The daily routine begins around 6.30 am, an hour or more after the sun rises over the ridge they have named Cemetery Hill, as those not on guard duty drift into the kitchen area known, in naval tradition, as the galley. Breakfast might be muesli with sterilised UHT milk, or a boil-in-the-bag ration of sausage, beans, bacon and scrambled egg.

The marine will patrol for up to four hours at least once each day, and must prepare for this by checking weapons, attending a briefing and then putting on their hot and heavy body armour that can weigh 100lbs.

Outside, they can proceed only painfully slowly: it takes 15 minutes to cover just 100 yards as they check for hidden explosives and guard against ambush, tense at all times against the danger of a sniper.

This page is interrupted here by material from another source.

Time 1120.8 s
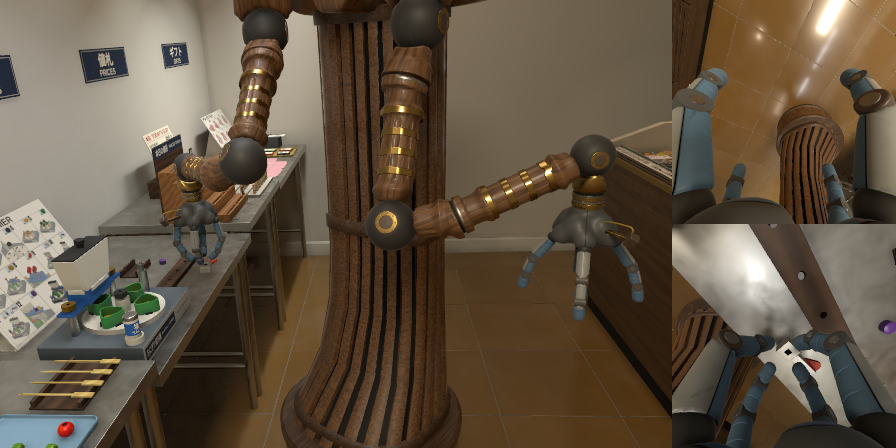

In the distance, both to the north and south, you can make out the sandbagged guard posts and flags of bigger British and Afghan bases, but for the troops of this particular Patrol Base in Sangin they might be 100 miles away. The white pennants of the Taliban flutter contemptuously nearby, almost certainly booby-trapped.

It is a relief finally to return through the corrugated iron gates of the compound, throw off helmets and armour and attempt to cool off from the searing heat — which could prove overwhelming were it not for the miracle of icy cold water, hand-pumped from a well driven 160 feet into the ground. Sinking their burning heads into buckets of chilled water or hosing each other down if there is water to spare is the closest to bliss that these marines can get.

Life inside is a strange combination of liberation — from the fear outside — and incarceration. The gym is the fulcrum of life on the base: perhaps, as in a jail, enabling the men to release the stress, aggravation and anger that can build during days when, within the four walls of the compound, the war can feel futile.

Outside in the compound, in the relative cool of morning or evening, men in shorts train by running in an absurdly small circuit within the walls, where a lap takes barely a minute to complete.